Background and objectives: Nucleoside transporters might play a relevant role in the intracellular targeting of many nucleoside analogs used in anticancer therapy. Two gene families (SLC28 and SLC29) encode the two types of human nucleoside transporters, concentrative nucleoside transporter (CNT) and equilibrative nucleoside transporter (ENT) proteins. Chronic lymphocytic leukemia (CLL) cells express both SLC28- and SLC29-related mRNA, although transport function seems to be mostly related to ENT-type transporters. Here we have analyzed the role of nucleoside transporters in nucleoside-derived drug bioavailability and action in mantle cell lymphoma (MCL) cells.

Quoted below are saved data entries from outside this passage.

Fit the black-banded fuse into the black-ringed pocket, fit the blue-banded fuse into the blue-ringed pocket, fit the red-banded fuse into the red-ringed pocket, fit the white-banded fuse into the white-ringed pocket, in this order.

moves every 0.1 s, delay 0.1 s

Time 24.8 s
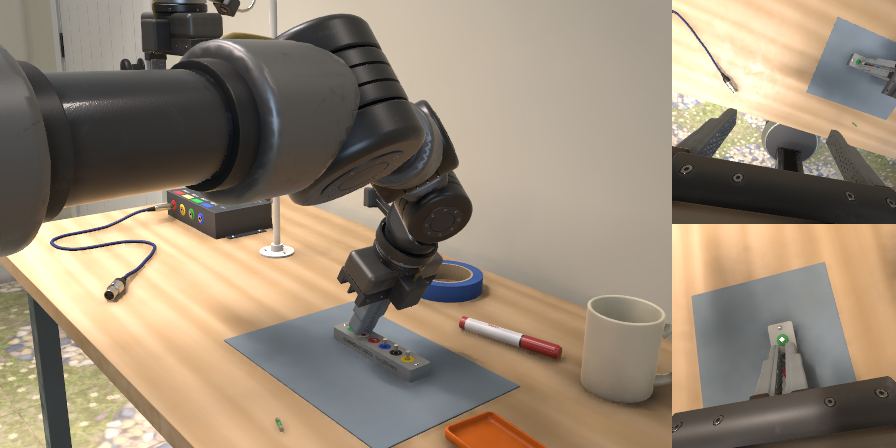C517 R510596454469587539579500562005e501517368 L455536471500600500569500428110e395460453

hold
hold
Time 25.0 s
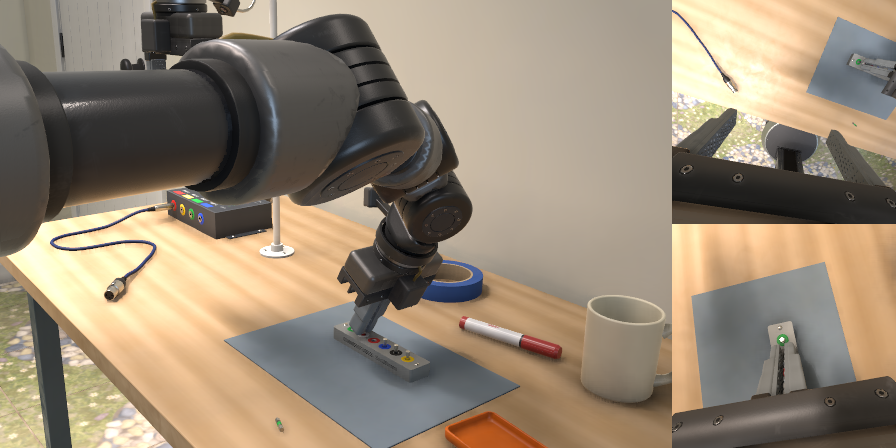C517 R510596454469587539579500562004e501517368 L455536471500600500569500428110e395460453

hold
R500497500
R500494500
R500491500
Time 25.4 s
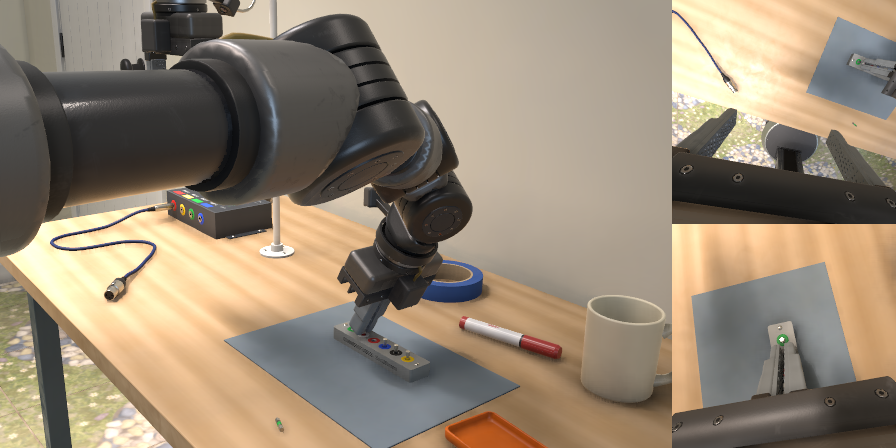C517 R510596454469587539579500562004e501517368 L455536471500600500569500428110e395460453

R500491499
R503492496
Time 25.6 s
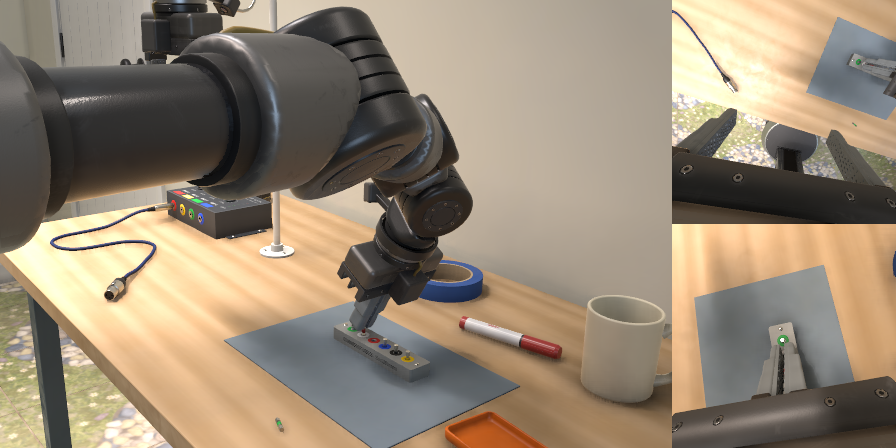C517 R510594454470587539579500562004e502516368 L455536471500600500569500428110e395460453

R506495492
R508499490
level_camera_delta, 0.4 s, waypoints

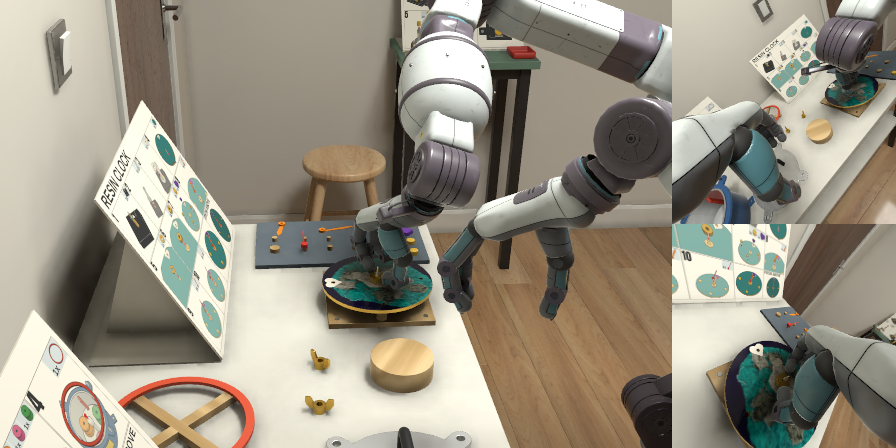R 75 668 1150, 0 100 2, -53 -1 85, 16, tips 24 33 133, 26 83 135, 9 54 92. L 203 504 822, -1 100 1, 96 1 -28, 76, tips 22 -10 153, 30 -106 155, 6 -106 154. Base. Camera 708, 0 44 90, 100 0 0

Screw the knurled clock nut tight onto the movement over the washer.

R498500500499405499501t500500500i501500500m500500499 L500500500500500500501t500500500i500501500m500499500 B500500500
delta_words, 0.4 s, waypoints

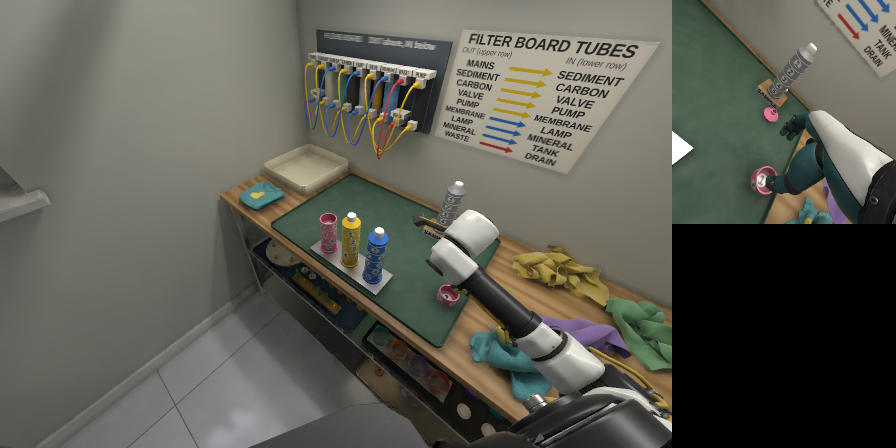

Design and methods: The relative amounts of hENT1 and hENT2-related mRNA and protein were analyzed in five MCL cell lines and 20 primary MCL tumors by real-time quantitative reverse transcriptase polymerase chain reaction and western blots. Cell viability, measured by annexin V-FITC staining, and nucleoside-derived drug transport were also studied.
Results: MCL cells express higher levels of hENT1 protein than do CLL cells, and a good correlation was found between protein and mRNA levels of hENT1, thus indirectly suggesting that hENT1 might be transcriptionally regulated in MCL cells. More importantly, a significant correlation between these two parameters, drug uptake and sensitivity to gemcitabine, was also observed.
Interpretation and conclusions: These results further support the concept that nucleoside transporters are implicated in the therapeutic response to nucleoside analogs, and suggest a particular and novel role for hENT1 in the genotoxic response to selected nucleoside analogs, such as gemcitabine, in MCL cells.